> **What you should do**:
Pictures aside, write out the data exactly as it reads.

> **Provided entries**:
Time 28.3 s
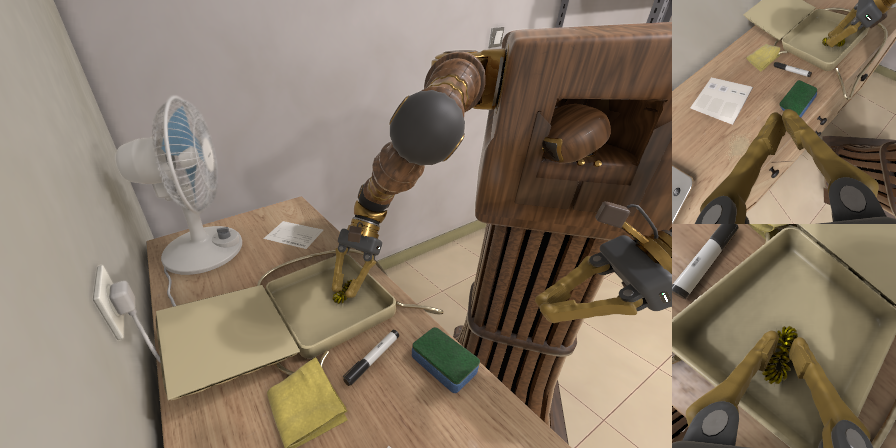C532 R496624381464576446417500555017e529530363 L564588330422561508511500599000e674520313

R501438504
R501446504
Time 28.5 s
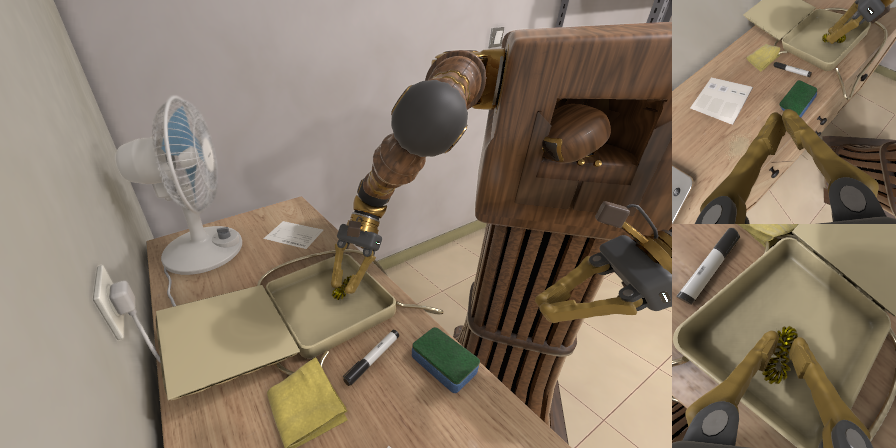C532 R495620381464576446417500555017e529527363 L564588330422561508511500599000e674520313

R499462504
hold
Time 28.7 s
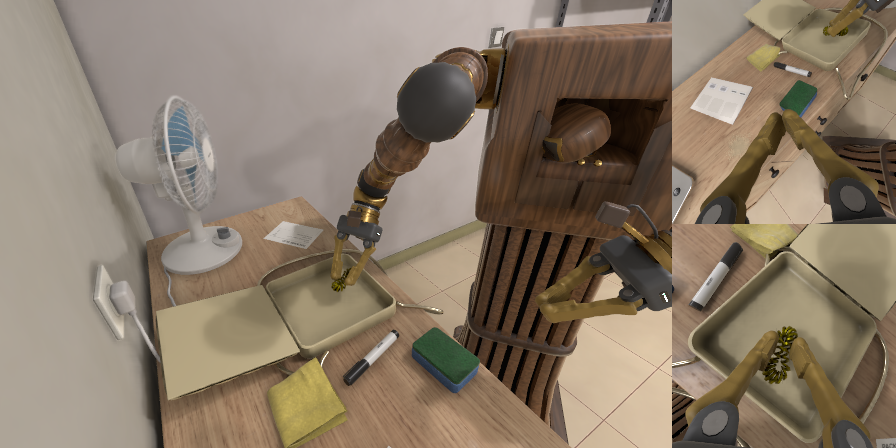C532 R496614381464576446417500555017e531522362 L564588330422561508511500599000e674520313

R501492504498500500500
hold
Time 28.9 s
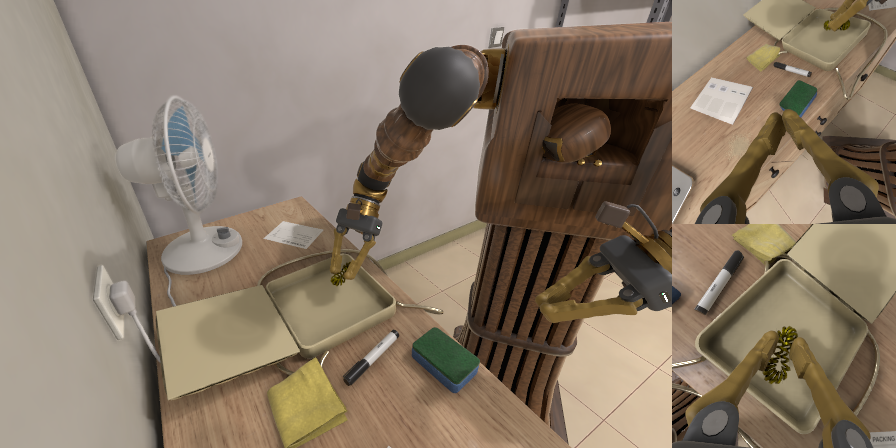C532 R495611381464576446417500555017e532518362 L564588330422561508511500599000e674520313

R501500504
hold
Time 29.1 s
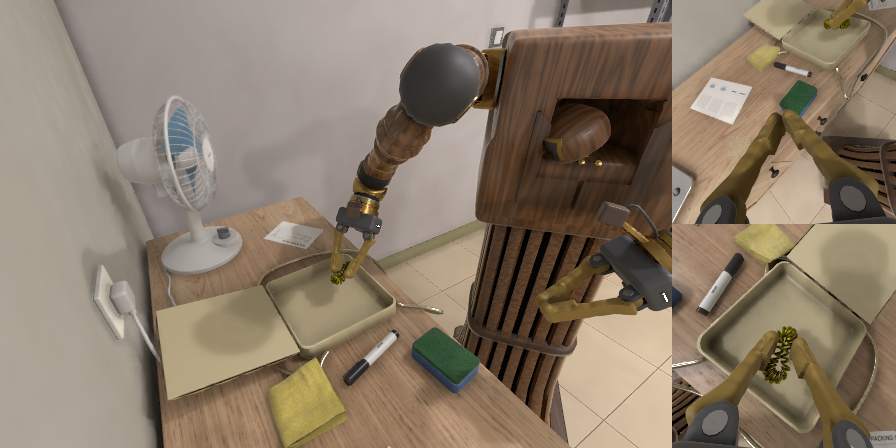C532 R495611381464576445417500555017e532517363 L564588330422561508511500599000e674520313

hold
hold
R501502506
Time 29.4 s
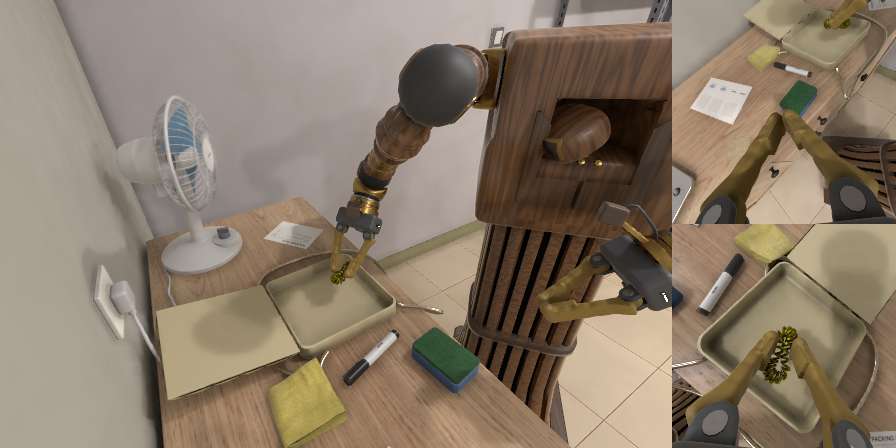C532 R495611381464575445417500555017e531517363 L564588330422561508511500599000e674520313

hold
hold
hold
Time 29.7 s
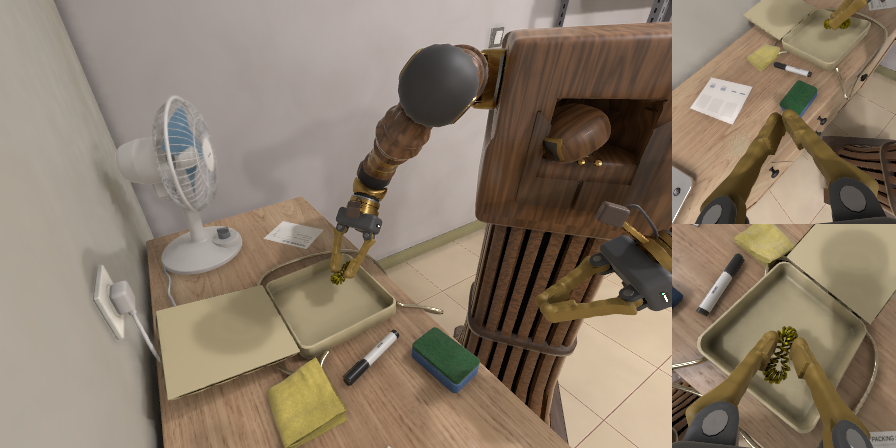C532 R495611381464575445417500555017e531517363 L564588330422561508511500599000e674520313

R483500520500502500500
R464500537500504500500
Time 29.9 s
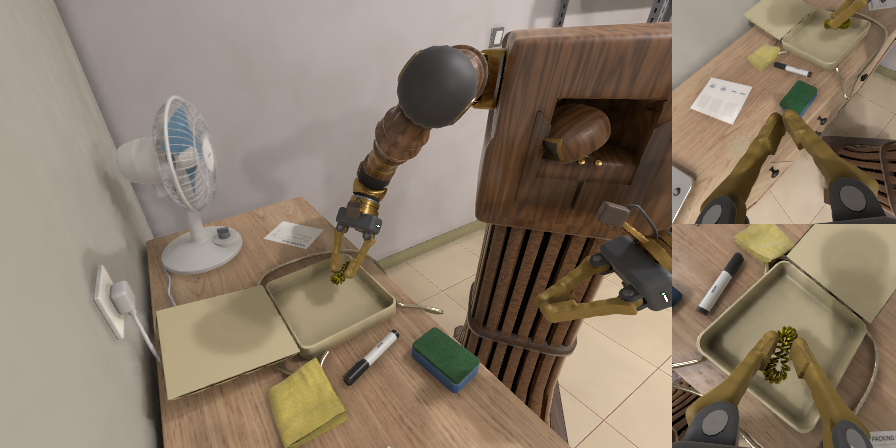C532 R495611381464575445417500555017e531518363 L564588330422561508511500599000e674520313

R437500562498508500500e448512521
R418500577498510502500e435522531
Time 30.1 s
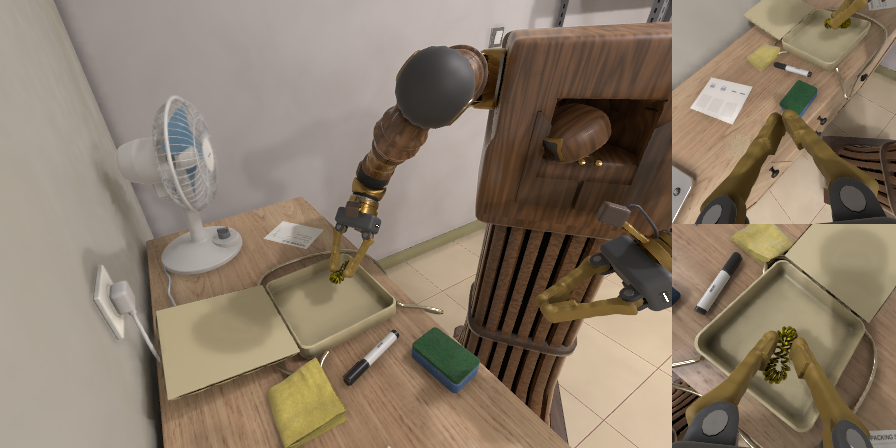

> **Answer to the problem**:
Time 28.3 s
C532 R496624381464576446417500555017e529530363 L564588330422561508511500599000e674520313

R501438504
R501446504
Time 28.5 s
C532 R495620381464576446417500555017e529527363 L564588330422561508511500599000e674520313

R499462504
hold
Time 28.7 s
C532 R496614381464576446417500555017e531522362 L564588330422561508511500599000e674520313

R501492504498500500500
hold
Time 28.9 s
C532 R495611381464576446417500555017e532518362 L564588330422561508511500599000e674520313

R501500504
hold
Time 29.1 s
C532 R495611381464576445417500555017e532517363 L564588330422561508511500599000e674520313

hold
hold
R501502506
Time 29.4 s
C532 R495611381464575445417500555017e531517363 L564588330422561508511500599000e674520313

hold
hold
hold
Time 29.7 s
C532 R495611381464575445417500555017e531517363 L564588330422561508511500599000e674520313

R483500520500502500500
R464500537500504500500
Time 29.9 s
C532 R495611381464575445417500555017e531518363 L564588330422561508511500599000e674520313

R437500562498508500500e448512521
R418500577498510502500e435522531
Time 30.1 s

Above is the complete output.